The world is evolving, and we are adapting to it. We have become much more digital. This is why it is very worrying that media literacy is not taught at a much earlier stage in Bulgarian schools. Media literacy is part of civic education.
ABF: How do you see the role of the media in this changing environment?
D.S.: A solution to the media’s disrupted business model must be sought. For me it comes down to people paying for content. Media content is a product as well as a service to society. If something is free, you are most likely the product.
I’m a big believer in media crowdfunding. We already pay for streaming platforms; somehow it’s much more accepted to pay for content nowadays. But it seems to be more acceptable to pay for entertainment than for information. This is changing, though.
ABF: Tell us about the podcast with the curious title Television on the Radio. Who are you trying to talk to, and what about, with this podcast? Why this project now?
D.S.: We have three TV veterans behind the mike: Miroluba Benatova and Anna Tsolova, who are very popular TV personalities and longtime colleagues of mine, and I, a TV producer. The television part comes from the fact that we had a glorious past in television and, I think, no future. (laughs) As Anna says — and I really like her wording — “We don’t like television in its current state, and it is mutual.” This is simply not the kind of journalism and product that we believe in.

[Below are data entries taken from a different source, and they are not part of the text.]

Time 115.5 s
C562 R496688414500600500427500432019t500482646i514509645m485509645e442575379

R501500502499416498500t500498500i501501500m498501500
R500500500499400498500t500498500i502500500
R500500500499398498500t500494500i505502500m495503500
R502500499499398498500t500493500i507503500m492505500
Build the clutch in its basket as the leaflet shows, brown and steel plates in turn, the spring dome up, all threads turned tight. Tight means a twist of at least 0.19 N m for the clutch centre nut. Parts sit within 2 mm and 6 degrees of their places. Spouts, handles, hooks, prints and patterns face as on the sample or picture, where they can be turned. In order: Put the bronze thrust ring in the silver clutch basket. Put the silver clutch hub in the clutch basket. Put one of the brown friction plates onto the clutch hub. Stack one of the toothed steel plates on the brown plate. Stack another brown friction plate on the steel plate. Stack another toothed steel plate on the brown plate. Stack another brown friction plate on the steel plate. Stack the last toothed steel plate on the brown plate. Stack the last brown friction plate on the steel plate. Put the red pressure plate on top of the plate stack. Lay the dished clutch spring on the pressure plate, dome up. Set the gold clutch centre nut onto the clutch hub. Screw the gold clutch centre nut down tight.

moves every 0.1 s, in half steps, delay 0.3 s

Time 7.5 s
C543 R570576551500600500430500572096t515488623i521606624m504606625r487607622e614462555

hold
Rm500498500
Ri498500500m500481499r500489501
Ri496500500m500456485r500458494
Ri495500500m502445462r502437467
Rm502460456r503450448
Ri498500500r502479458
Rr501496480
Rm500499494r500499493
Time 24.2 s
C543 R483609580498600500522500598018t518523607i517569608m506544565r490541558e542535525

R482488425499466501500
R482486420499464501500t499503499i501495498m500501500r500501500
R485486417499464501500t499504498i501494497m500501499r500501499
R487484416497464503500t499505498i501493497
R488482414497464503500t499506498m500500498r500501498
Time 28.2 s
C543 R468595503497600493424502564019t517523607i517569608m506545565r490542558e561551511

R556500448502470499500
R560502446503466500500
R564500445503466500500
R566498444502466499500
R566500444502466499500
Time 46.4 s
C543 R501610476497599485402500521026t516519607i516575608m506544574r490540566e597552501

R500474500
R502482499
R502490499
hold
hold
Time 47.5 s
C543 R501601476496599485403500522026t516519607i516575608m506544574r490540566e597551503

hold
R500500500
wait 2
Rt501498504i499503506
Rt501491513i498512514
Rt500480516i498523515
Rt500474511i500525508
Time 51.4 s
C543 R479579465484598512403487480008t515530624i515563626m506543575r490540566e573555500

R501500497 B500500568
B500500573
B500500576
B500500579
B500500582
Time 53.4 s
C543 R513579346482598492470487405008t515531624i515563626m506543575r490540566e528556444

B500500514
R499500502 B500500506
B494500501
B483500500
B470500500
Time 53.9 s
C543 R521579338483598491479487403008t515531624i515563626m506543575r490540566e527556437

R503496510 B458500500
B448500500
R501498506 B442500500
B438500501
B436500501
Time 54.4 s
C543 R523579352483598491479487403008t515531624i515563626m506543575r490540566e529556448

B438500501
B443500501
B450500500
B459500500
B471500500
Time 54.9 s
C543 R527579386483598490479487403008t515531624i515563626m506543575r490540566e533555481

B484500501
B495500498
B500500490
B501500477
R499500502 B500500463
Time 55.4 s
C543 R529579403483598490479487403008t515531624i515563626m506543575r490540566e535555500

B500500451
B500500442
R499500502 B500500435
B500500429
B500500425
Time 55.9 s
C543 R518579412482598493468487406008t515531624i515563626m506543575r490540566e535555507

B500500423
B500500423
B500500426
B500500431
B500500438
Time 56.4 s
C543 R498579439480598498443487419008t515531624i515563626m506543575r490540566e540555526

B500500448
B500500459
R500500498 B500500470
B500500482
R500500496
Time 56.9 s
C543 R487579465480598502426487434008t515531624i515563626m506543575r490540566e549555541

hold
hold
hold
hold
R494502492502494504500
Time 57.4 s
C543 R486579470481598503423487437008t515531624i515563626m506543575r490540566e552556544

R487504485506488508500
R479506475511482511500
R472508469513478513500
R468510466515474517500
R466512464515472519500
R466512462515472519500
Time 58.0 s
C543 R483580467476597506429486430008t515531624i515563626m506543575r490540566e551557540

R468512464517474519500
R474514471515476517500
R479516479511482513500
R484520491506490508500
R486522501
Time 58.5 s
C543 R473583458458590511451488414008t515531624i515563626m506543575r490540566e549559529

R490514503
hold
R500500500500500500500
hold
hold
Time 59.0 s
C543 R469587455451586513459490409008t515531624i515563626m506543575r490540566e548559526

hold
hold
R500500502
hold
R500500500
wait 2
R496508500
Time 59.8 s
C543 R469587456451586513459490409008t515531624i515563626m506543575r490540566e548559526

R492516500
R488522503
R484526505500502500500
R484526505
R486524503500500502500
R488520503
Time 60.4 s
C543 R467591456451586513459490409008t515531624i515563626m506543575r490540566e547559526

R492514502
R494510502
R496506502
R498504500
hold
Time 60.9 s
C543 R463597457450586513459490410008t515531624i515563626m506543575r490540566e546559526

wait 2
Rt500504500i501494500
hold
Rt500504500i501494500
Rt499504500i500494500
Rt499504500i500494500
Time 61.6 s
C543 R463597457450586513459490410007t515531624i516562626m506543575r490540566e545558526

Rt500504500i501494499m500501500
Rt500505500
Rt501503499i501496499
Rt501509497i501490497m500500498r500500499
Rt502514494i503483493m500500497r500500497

We started Television on the Radio because we decided we had something to say. There is no such thing as a former journalist! We also think there is a shortage of authentic voices. I call the pundits I see on the media “political influencers.” They always speak on behalf of someone and never as experts or citizens. This is very tiring and confusing. We want to hear different voices, and we think that we can be helpful by providing context for the news. People who have jobs, lives, priorities, and families cannot be asked to read 65 news items and remember what happened yesterday, last year, ten years ago…
We really took to audio. Podcasting as a format allows for considerable freedom of expression. Television is not that; television is about tight phrasing. Video itself is pretentious, restrictive. Even the smartest things said by a shaggy head have no chance of being heard. The visual medium is very limiting. With podcasts, we can have a real conversation that is not restricted by form. Audio enables an authentic exchange of ideas.
The other difference with television is that you have very direct contact with the listeners.
We are doing this project for the absolute freedom of our conscience, and it is completely non-commercial. But if listeners find value in it, they will support it. And this is our other test — whether we can create a sustainable business model by running a small boutique media enterprise.
Currently, the project runs entirely on personal funds and with the support of Vlado Petkov and Elenko Elenkov from Govori Internet and people who believe in the project.
So far, the feedback is very nice. And the best thing actually — and this is our third goal — is that we are a community. Our goal is not to convince listeners that we are right. On the contrary. We enrich ourselves in conversation in this process by which you say something and I listen to you — because my goal is not to defeat you, but to listen to you, because I believe that you can say something valuable that would be good for me. And it works.
Often there are those who disagree with us, and that is very good because this is also part of the civic dialogue that needs to be cultivated. I don’t agree with you about something, but you should still be able to say what I disagree with, and I’d rather hear it than shut myself in a bubble. We don’t have to understand each other, nor is it necessary for you to give in, just to understand that there is a different stripe of opinion, a different perspective.
We want to have live meetings with those who disagree with us the most and those who contribute the most interesting things. We want to have an exchange of ideas, not a passive audience.